Just wondering what parameters are standards in lending and loan calculation.
Is one year classed as 12 months or 52 weeks or 365 days, or is there an allowance for leap years by using 365 1/4 days.
Simple interest or compound interest ?
Using the PMT function in excel , the [type] argument can have the value 0 or 1, meaning:
0 - the payment is made at the end of the period;
1 - the payment is made at the beginning of the period.
Which of these is most commonly used ?
In Florida, for closing purposes and whenever you need to split up a year, interest and payments are calculated by 365 days. When loans are created they are written out as yearly percentage which is then presented as a monthly payments. The yearly interest, term, and payments are spelled out on the promissory note or purchase money note.

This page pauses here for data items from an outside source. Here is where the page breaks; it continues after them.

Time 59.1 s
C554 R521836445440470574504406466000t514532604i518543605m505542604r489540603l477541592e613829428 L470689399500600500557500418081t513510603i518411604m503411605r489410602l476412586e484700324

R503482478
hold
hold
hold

Payments are made at the end of the period. In arrears.
Simple interest or compound interest depends on the loan type. We have fully amortized, interest only, and negative amortization loans here.
A Google or Youtube search will yield several examples of creating and Amortization Schedule with MS Excel.
360 days. There are a multitude of online amortization programs.
Mortgage interest is calculated on a bond year of 360 days unless otherwise explicitly stated in the instrument. Not a common alternative in residential transactions. Interest is earned in arrears which means the payment is due at the end of the period. You only pay for the money as you use it. (read as: still outstanding)
A 30 year mortgage is 360 periods of 30 days each.